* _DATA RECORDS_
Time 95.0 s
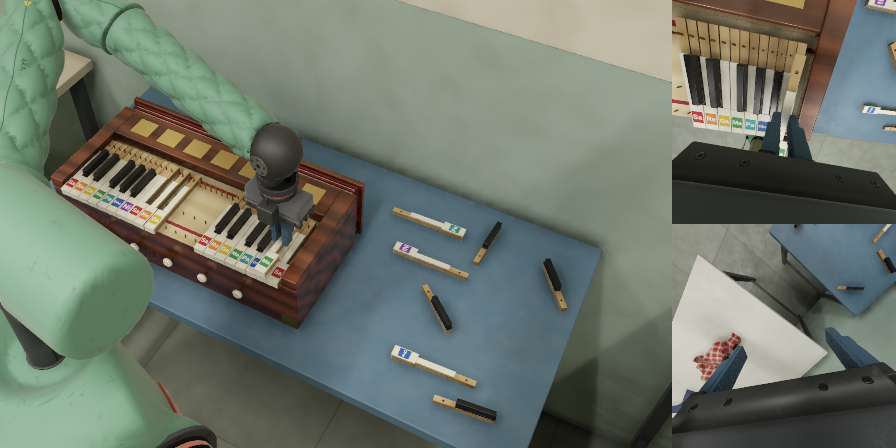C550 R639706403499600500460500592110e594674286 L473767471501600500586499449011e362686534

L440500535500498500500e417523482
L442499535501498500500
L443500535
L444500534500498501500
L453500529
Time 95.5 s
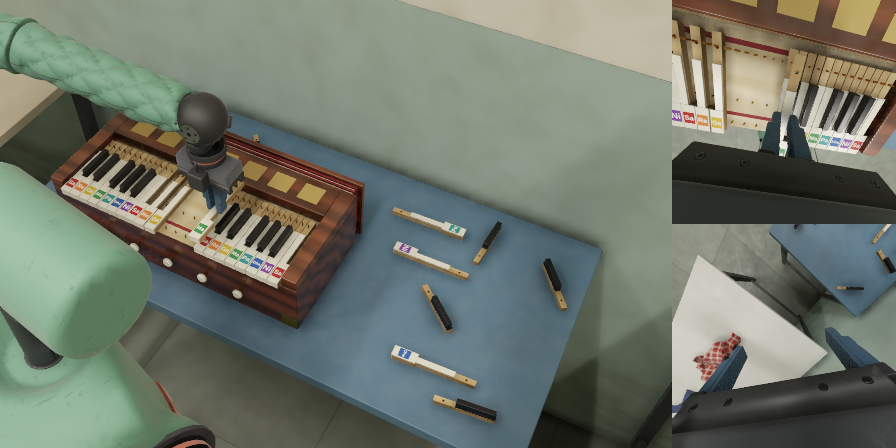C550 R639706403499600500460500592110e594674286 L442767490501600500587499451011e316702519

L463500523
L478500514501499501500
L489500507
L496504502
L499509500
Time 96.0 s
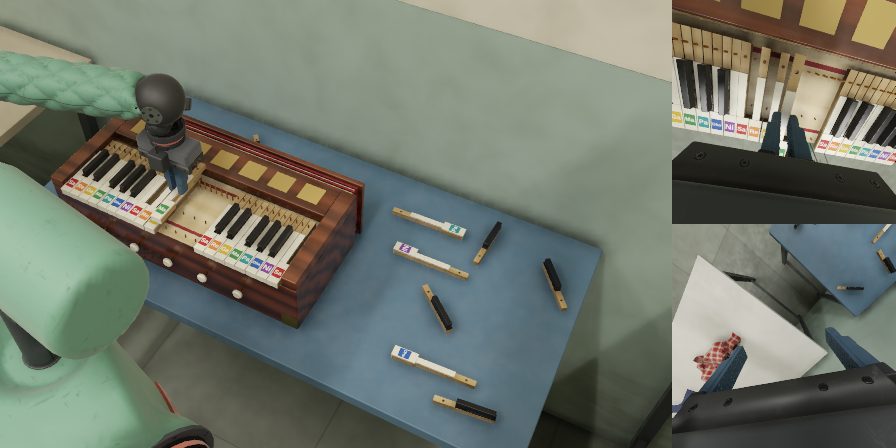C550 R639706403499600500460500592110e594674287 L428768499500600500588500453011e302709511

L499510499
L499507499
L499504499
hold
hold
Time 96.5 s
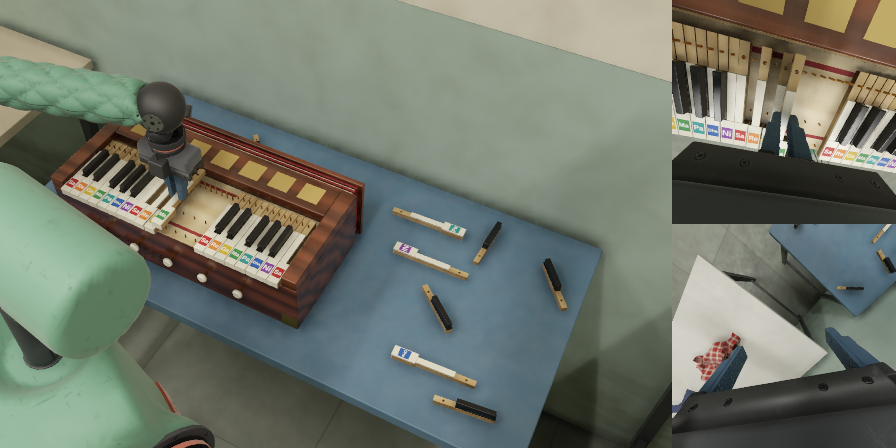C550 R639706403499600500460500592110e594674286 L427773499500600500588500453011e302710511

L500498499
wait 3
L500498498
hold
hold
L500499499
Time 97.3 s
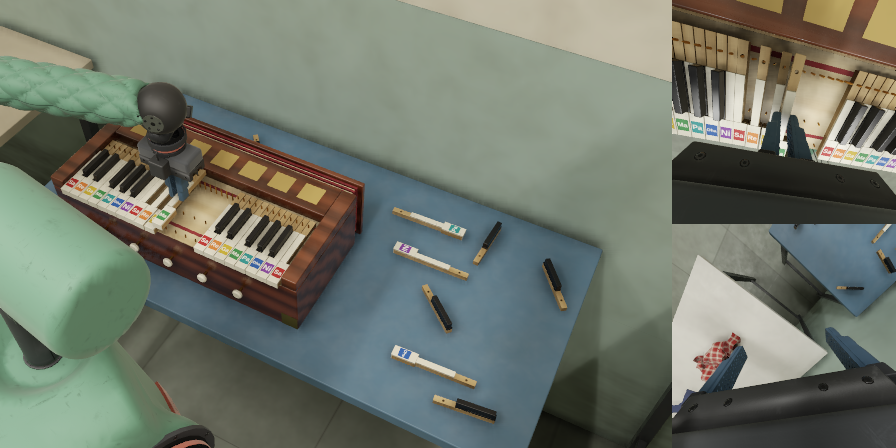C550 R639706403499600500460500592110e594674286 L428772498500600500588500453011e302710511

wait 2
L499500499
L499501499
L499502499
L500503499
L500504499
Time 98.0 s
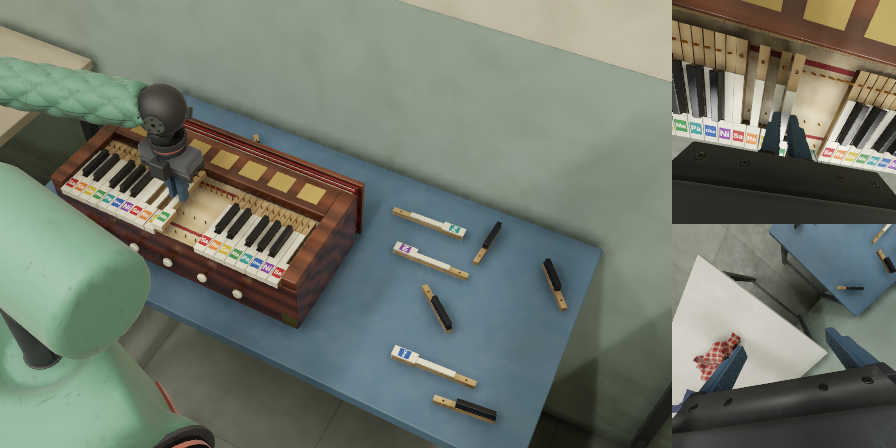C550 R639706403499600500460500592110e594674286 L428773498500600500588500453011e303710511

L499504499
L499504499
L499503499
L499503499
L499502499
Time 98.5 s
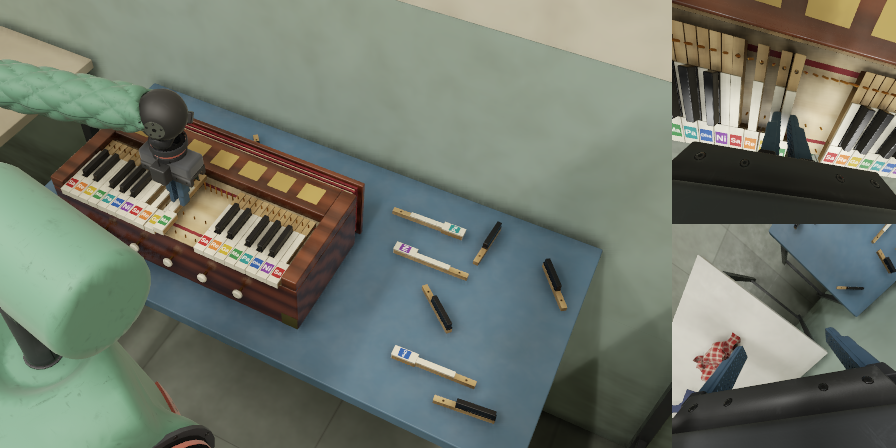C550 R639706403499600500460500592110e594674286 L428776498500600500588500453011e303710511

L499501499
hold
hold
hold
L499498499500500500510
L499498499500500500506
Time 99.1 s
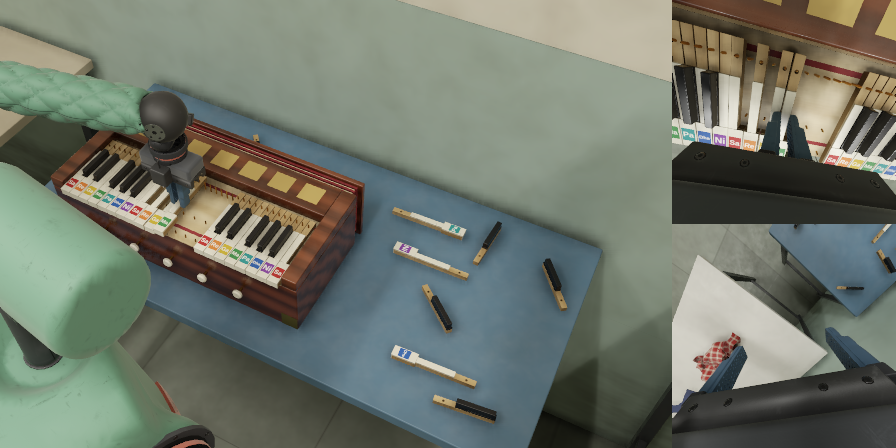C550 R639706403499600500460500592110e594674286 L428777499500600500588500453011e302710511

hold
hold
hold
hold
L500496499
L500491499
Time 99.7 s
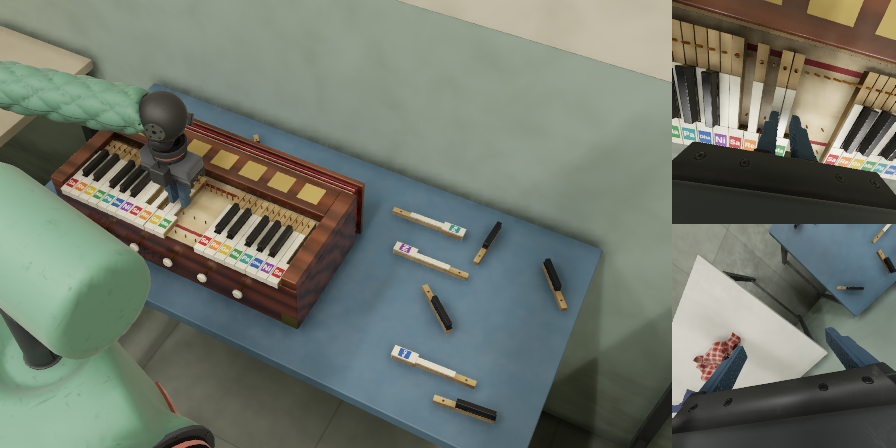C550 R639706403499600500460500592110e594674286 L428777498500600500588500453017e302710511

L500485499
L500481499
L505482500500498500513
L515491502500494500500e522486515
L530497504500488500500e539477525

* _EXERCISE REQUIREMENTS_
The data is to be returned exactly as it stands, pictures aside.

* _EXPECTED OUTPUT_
Time 95.0 s
C550 R639706403499600500460500592110e594674286 L473767471501600500586499449011e362686534

L440500535500498500500e417523482
L442499535501498500500
L443500535
L444500534500498501500
L453500529
Time 95.5 s
C550 R639706403499600500460500592110e594674286 L442767490501600500587499451011e316702519

L463500523
L478500514501499501500
L489500507
L496504502
L499509500
Time 96.0 s
C550 R639706403499600500460500592110e594674287 L428768499500600500588500453011e302709511

L499510499
L499507499
L499504499
hold
hold
Time 96.5 s
C550 R639706403499600500460500592110e594674286 L427773499500600500588500453011e302710511

L500498499
wait 3
L500498498
hold
hold
L500499499
Time 97.3 s
C550 R639706403499600500460500592110e594674286 L428772498500600500588500453011e302710511

wait 2
L499500499
L499501499
L499502499
L500503499
L500504499
Time 98.0 s
C550 R639706403499600500460500592110e594674286 L428773498500600500588500453011e303710511

L499504499
L499504499
L499503499
L499503499
L499502499
Time 98.5 s
C550 R639706403499600500460500592110e594674286 L428776498500600500588500453011e303710511

L499501499
hold
hold
hold
L499498499500500500510
L499498499500500500506
Time 99.1 s
C550 R639706403499600500460500592110e594674286 L428777499500600500588500453011e302710511

hold
hold
hold
hold
L500496499
L500491499
Time 99.7 s
C550 R639706403499600500460500592110e594674286 L428777498500600500588500453017e302710511

L500485499
L500481499
L505482500500498500513
L515491502500494500500e522486515
L530497504500488500500e539477525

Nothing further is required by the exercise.